Chiaki J. Konaka nella sceneggiatura di "Texhnolyze" sembra essere riuscito a riscrivere il pensiero di Nietzsche, trasformando il "disgusto" in "disperazione".
Chi mi ha preceduto nella recensione di questa serie è riuscito in taluni casi a sviscerare gli innumerevoli e più o meno reconditi riferimenti a opere, correnti filosofiche e religioni perlopiù ascrivibili alla cultura occidentale. Tuttavia, sebbene sia un'opera pregna di concetti e significati anche più prossimi alla nostra cultura, la visione di "Texhnolyze" risulta comunque ostica, allegorica, metaforica e non da ultimo agnostica.

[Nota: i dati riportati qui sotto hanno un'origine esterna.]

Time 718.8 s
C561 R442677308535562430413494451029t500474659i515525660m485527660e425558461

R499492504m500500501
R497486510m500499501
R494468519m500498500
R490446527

Il "De Profundis" dell'utopia cyberpunk?

"Texnholyze" è stato ideato dai medesimi autori di "Serial Experiments Lain" e "Haibane Renmei": Chiaki J. Konaka, Yasuyuki Ueda e Yoshitoshi Abe. Chi già conosce le opere citate e si accinge alla visione di questa serie potrà intuire che ne segue lo stesso stile, che definirei come "abrasivo": nessun compiacimento al "mainstream", nessun compromesso, tantomeno commerciale.
E per un'opera del genere non si potrebbe neppure scrivere una recensione secondo gli stilemi classici, perché chi avrà la voglia, la curiosità e il coraggio di arrivare fino al termine forse proverà come me la sensazione che "Texhnolyze" non si pone come obiettivo principale quello di piacere alla più vasta platea possibile. Anzi, si potrebbe al limite tacciarla di essere un esempio di sfoggio di un abile sincretismo costruito tramite un florilegio di citazioni, immagini, stili, metafore spesso misleading, per poi consentire di arrivare alla comprensione del senso del messaggio dell'opera solo negli episodi finali, quelli più lirici ma anche meno criptici, in cui si pensa di intuire il profondo messaggio di sfiducia, smarrimento e dolore insito nell'esistenza umana.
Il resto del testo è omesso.